Ricordo soprattutto le furfanterie di chi imbottiva le cinture di temi in classe avvolti come cartucce di un fucile che sparava a salve, ricordo gli espedienti più curiosi, le voci fantasiose di chi aveva saputo in anticipo temi e problemi degli esami, o quelle ancora più mirabolanti di chi aveva in un finto vocabolario installato una specie di radiolina collegata a un amico bravo che gli suggeriva i compiti (un telefonino ante litteram, del genere ricetrasmittente militare – passo e chiudo). Ricordo i dialoghi incessanti tra i banchi, le parole accompagnate sempre da un gesto, a volte uno spintone, a volte una carezza; i primi amori tra i banchi. E la raccolta mattiniera degli amici per andare insieme a scuola, poi l’arrivo in affanno, la dogana dei bidelli, centauri metà repressori e metà complici; le fughe in bagno per le piccole trasgressioni e per sognare insieme il mondo da una latrina; il panico delle interrogazioni e la voglia di farsi piccoli e invisibili, inosservati all’occhio della prof; le lezioni strazianti di fine mattinata, le partite infervorate al calcetto negli intervalli con una palla che era il galleggiante del bagno…
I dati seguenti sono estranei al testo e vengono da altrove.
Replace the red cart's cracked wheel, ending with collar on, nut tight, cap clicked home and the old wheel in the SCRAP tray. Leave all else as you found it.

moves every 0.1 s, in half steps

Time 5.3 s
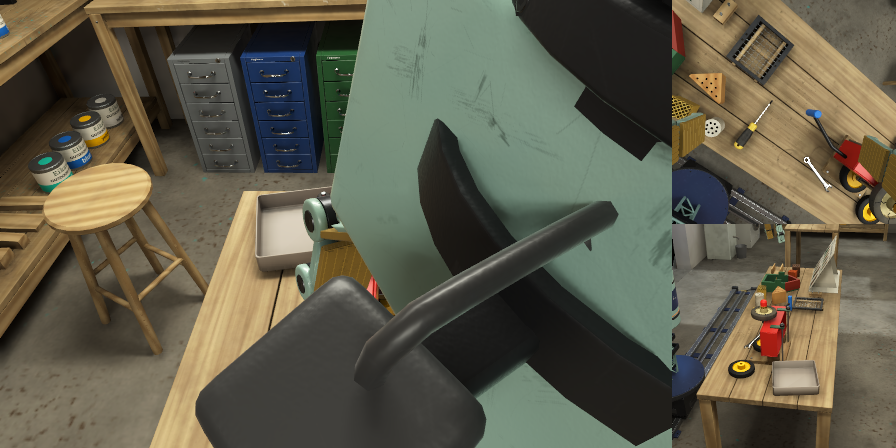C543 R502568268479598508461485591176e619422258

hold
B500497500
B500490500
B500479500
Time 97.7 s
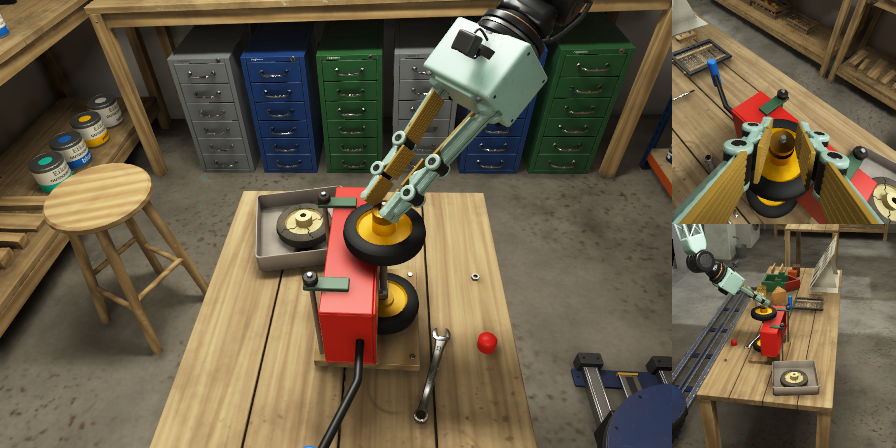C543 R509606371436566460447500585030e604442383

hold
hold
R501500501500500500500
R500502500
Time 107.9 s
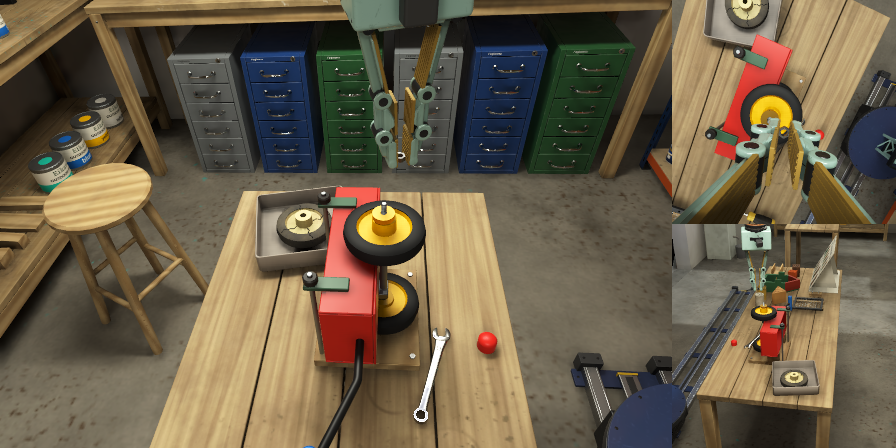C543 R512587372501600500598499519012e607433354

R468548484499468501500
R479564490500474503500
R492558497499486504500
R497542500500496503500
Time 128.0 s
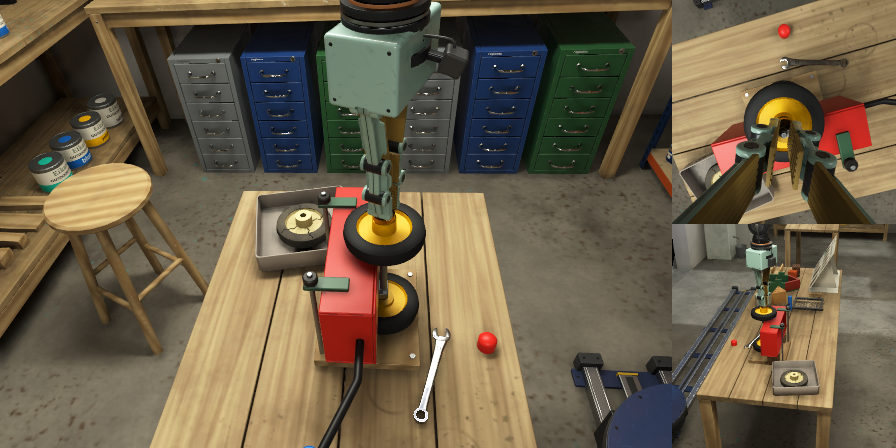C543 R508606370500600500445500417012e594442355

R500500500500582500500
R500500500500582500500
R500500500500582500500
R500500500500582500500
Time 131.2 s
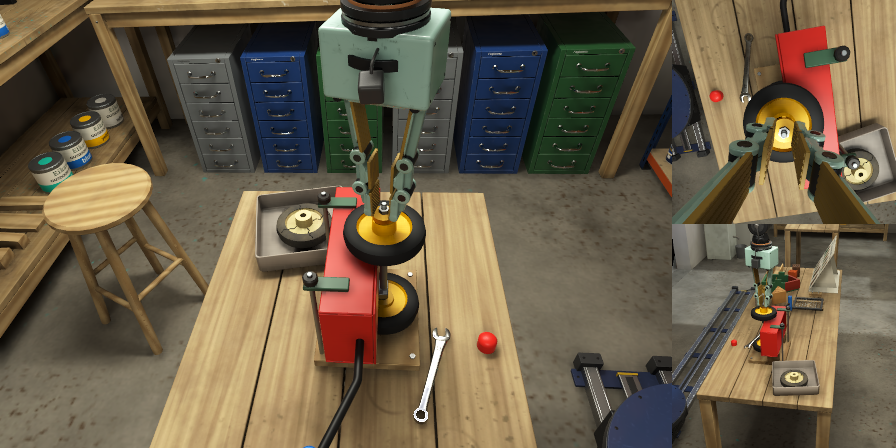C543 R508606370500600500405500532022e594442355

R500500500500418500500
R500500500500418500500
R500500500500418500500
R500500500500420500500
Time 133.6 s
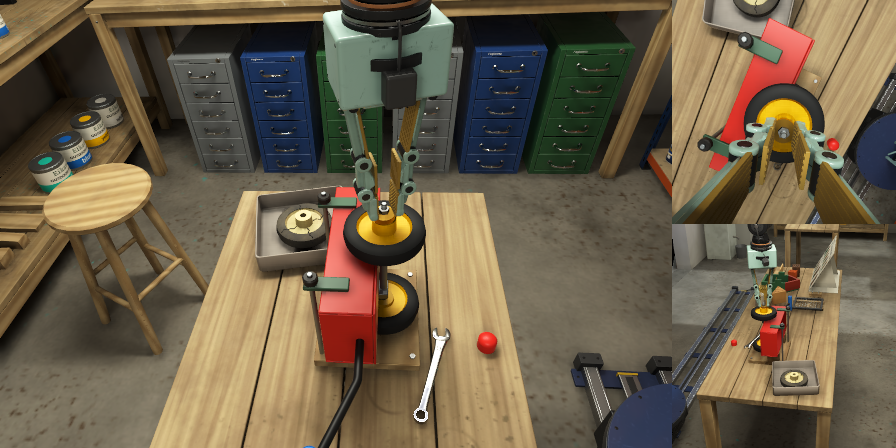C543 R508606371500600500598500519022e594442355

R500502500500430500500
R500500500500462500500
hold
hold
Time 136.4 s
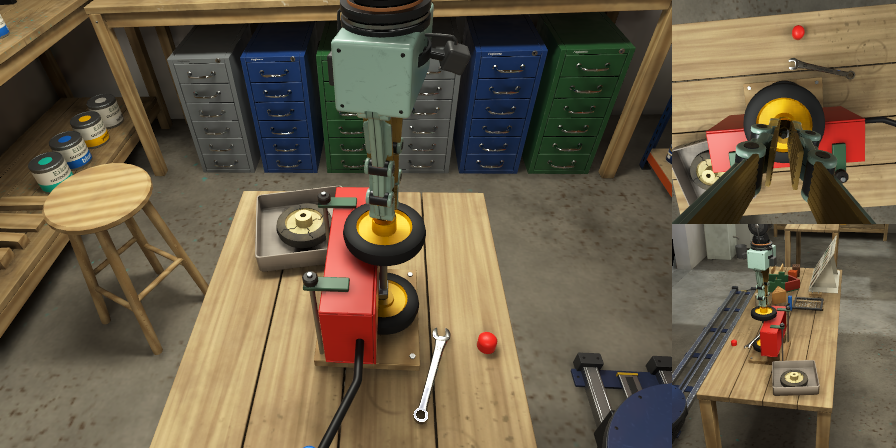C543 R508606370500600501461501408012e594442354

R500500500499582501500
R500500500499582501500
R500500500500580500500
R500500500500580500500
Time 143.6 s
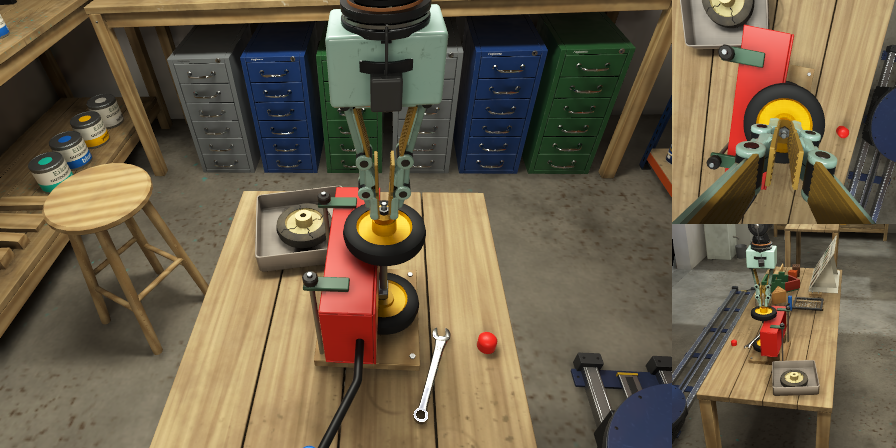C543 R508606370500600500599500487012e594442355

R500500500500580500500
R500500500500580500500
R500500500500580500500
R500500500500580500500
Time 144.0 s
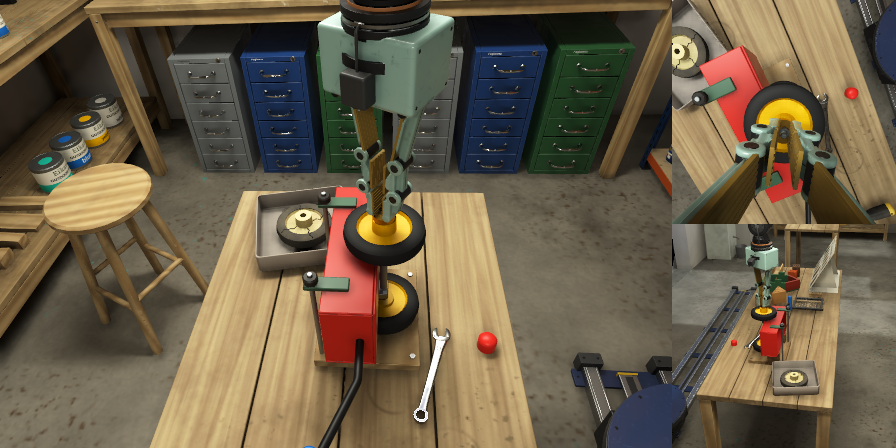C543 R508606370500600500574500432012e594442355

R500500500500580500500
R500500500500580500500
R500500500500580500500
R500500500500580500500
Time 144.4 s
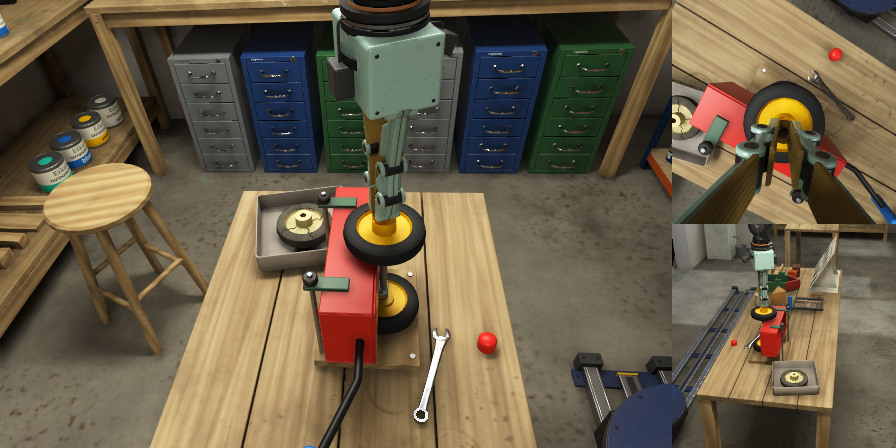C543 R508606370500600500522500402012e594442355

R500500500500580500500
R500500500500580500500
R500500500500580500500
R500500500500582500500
E poi le accese polemiche e le guerre ideologiche, salvo poi il panino insieme (Nietzsche e Marx si davano la mano e si passavano la birra); le competizioni sportive, la vita insieme. E le miti mattine di primavera, prima della maturità, a studiare insieme al prof nella sua campagna e tra una partitella di calcio e una mangiata di frutta dai suoi alberi, lezioni di matematica… Ecco tutto questo, non sarà per voi. Farete altro, non ne dubito, scoprirete altri mondi, e prima o poi si tornerà a stare insieme. Ma lasciate che vi dica: la notte prima degli esami ci pareva all’epoca tremenda ma è più terribile la notte priva degli esami.